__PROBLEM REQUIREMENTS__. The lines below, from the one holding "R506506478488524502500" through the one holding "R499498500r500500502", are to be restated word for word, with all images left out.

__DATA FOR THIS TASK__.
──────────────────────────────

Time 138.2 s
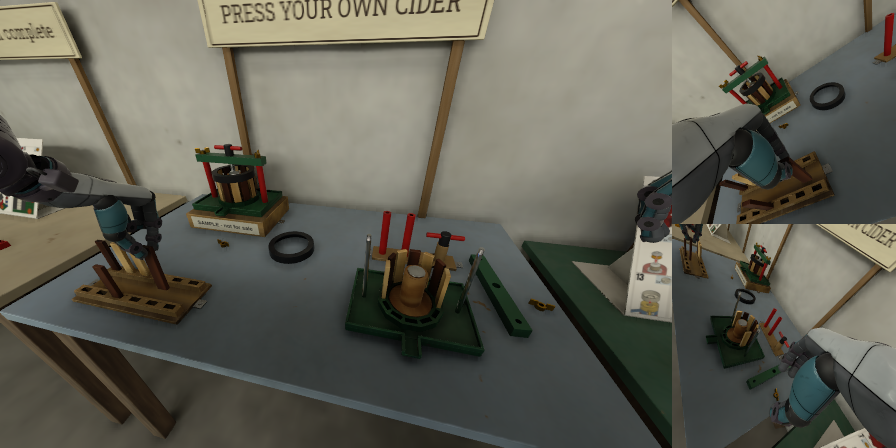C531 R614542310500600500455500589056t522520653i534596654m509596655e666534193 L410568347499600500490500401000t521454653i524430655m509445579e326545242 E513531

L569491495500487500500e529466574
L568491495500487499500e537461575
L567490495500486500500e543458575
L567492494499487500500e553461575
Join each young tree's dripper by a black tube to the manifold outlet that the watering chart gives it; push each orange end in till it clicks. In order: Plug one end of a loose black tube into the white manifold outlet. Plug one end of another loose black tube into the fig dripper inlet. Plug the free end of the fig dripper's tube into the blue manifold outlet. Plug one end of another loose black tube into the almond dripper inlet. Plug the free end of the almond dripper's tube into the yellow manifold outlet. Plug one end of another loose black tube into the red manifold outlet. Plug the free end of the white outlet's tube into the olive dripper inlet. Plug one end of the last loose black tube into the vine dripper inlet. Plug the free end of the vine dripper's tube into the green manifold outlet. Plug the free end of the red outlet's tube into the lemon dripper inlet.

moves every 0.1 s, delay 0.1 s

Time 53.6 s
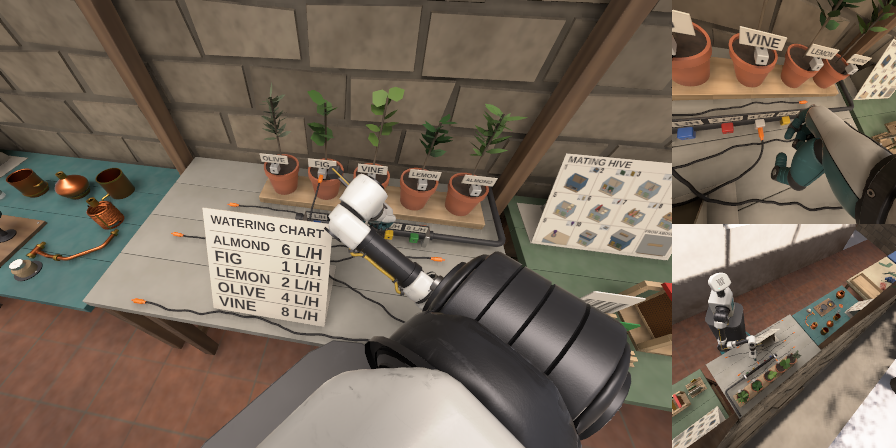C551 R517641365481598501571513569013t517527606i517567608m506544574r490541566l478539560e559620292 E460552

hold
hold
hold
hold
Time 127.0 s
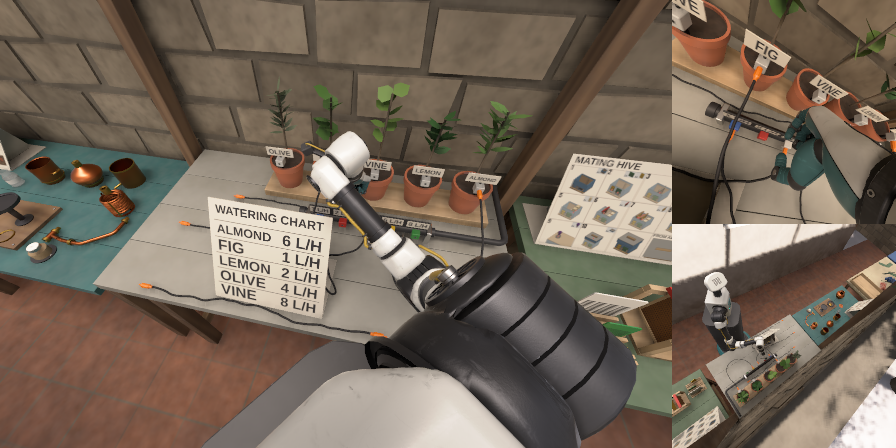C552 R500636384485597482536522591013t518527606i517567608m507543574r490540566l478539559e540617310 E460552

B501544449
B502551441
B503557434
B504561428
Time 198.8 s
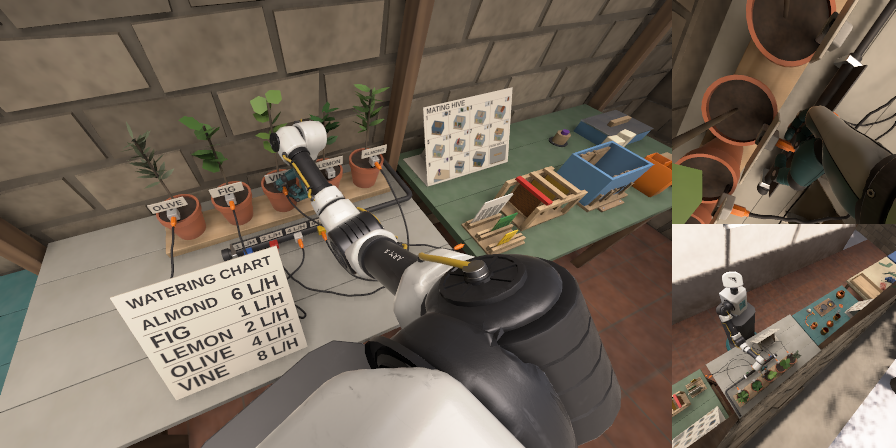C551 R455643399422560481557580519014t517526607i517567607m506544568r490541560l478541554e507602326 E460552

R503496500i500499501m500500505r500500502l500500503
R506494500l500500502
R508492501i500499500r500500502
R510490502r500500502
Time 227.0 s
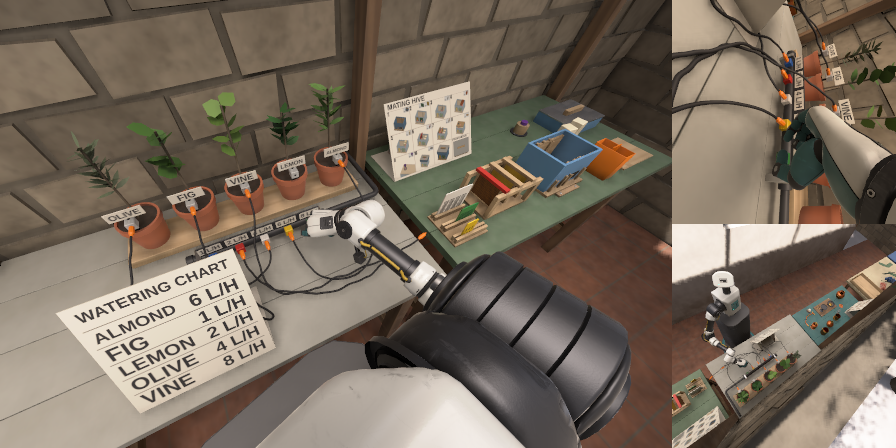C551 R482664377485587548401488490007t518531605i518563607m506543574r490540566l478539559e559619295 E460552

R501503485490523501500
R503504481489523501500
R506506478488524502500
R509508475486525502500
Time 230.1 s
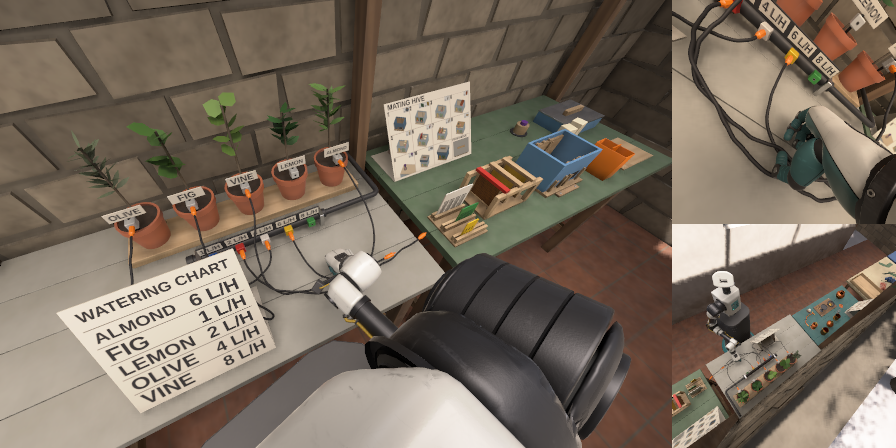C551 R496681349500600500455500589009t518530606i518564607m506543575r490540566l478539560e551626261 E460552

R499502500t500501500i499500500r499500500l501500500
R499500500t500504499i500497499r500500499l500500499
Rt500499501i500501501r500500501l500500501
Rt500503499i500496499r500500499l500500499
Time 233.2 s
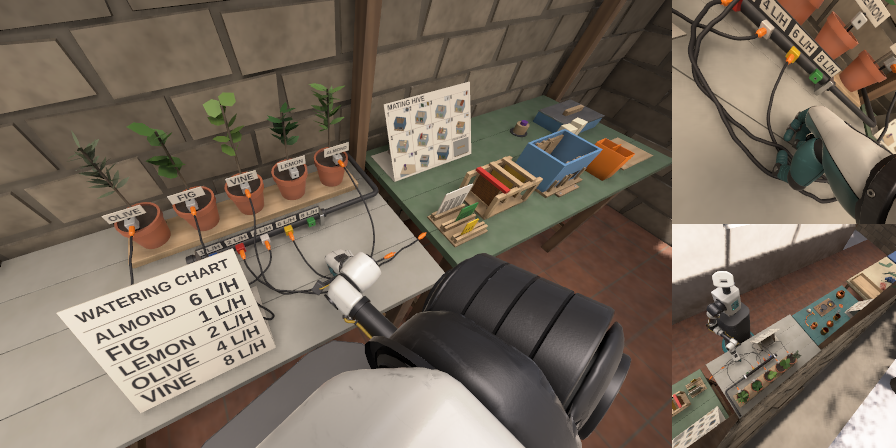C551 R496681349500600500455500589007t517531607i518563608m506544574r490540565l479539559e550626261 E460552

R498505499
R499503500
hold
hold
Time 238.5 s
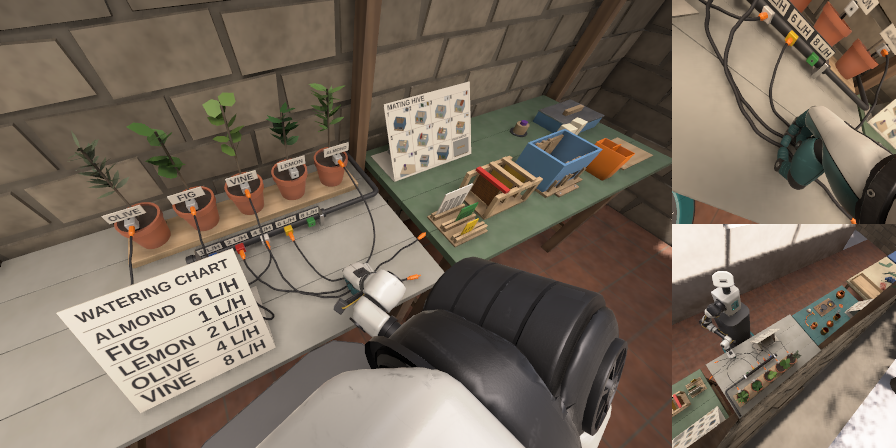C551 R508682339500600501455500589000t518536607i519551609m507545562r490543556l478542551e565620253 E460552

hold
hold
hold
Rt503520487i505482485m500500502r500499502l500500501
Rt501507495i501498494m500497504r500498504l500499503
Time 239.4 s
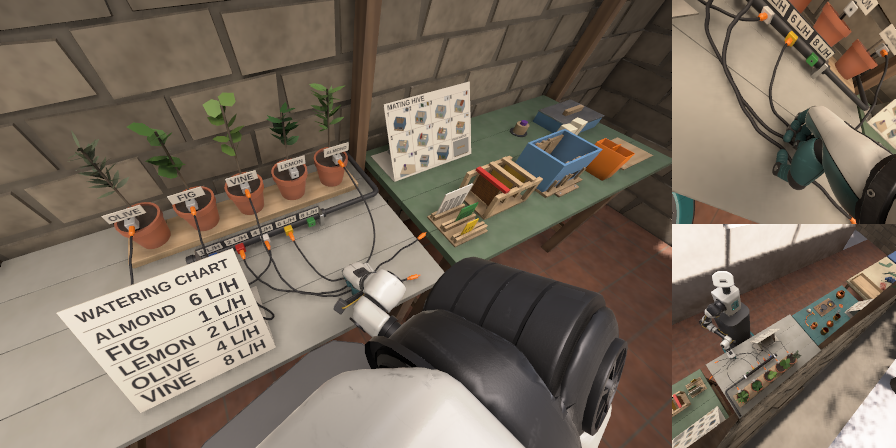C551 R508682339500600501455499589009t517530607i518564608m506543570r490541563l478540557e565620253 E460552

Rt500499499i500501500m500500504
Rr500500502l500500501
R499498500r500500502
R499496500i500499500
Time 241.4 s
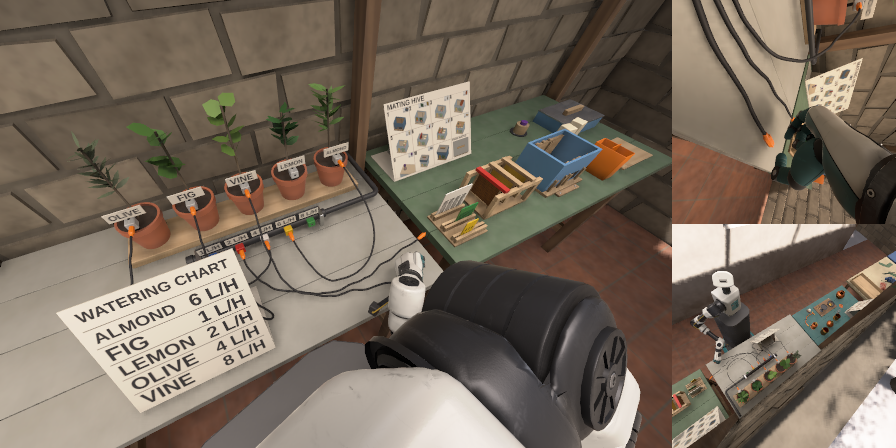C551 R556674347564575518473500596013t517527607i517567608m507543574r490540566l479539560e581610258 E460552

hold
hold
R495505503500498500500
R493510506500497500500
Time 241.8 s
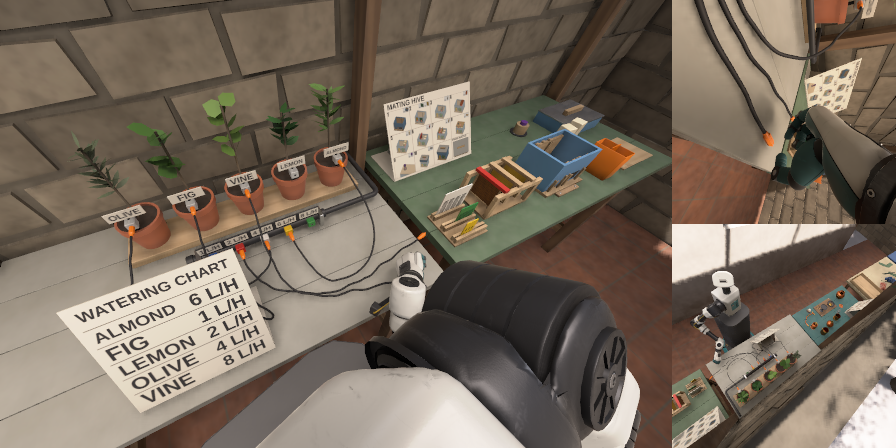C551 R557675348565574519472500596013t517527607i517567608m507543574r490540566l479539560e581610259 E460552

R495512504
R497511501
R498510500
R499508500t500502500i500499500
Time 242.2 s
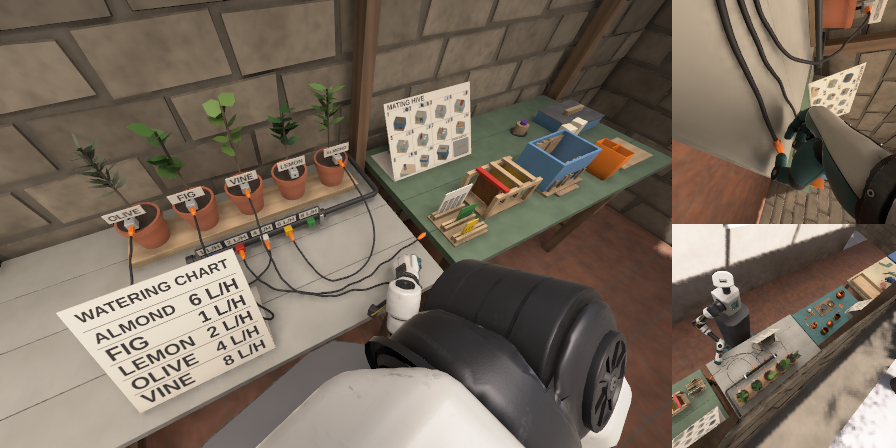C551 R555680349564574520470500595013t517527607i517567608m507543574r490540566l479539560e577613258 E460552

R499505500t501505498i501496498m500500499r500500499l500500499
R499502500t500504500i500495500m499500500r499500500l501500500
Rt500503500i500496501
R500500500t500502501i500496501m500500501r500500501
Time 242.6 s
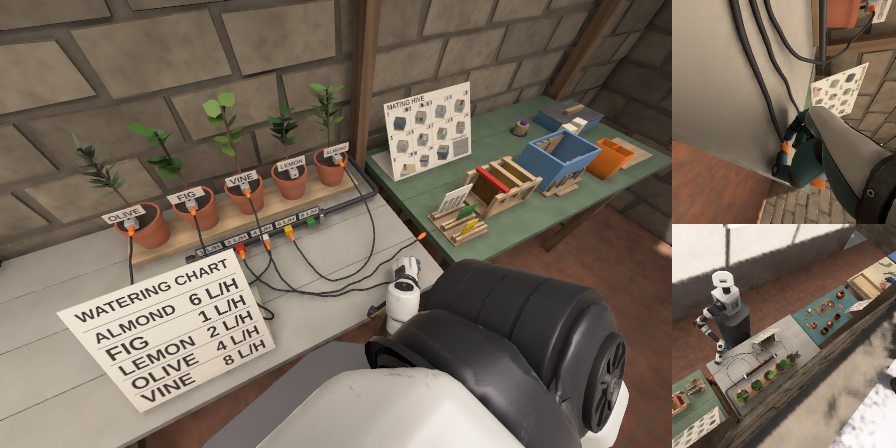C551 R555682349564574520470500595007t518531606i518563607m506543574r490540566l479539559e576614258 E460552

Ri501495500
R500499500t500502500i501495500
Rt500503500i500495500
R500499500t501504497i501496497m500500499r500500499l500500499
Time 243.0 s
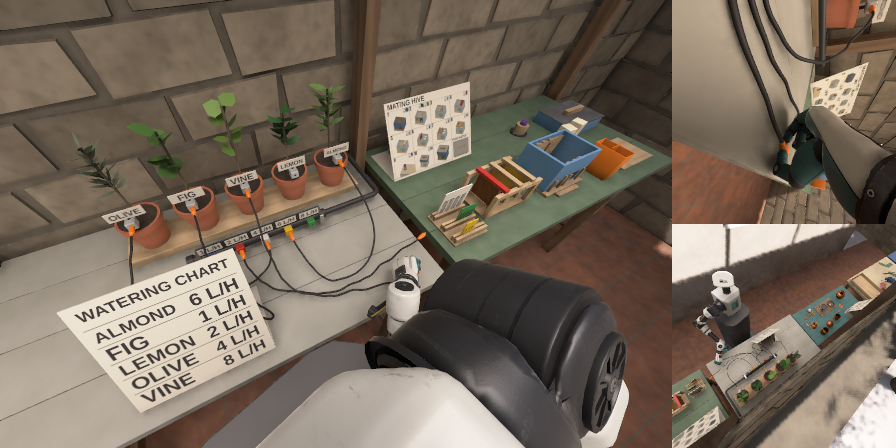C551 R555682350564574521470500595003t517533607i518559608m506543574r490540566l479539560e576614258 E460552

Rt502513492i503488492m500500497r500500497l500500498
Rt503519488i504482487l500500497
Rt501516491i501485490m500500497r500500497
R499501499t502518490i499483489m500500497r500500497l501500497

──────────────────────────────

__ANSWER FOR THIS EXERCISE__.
R506506478488524502500
R509508475486525502500
Time 230.1 s
C551 R496681349500600500455500589009t518530606i518564607m506543575r490540566l478539560e551626261 E460552

R499502500t500501500i499500500r499500500l501500500
R499500500t500504499i500497499r500500499l500500499
Rt500499501i500501501r500500501l500500501
Rt500503499i500496499r500500499l500500499
Time 233.2 s
C551 R496681349500600500455500589007t517531607i518563608m506544574r490540565l479539559e550626261 E460552

R498505499
R499503500
hold
hold
Time 238.5 s
C551 R508682339500600501455500589000t518536607i519551609m507545562r490543556l478542551e565620253 E460552

hold
hold
hold
Rt503520487i505482485m500500502r500499502l500500501
Rt501507495i501498494m500497504r500498504l500499503
Time 239.4 s
C551 R508682339500600501455499589009t517530607i518564608m506543570r490541563l478540557e565620253 E460552

Rt500499499i500501500m500500504
Rr500500502l500500501
R499498500r500500502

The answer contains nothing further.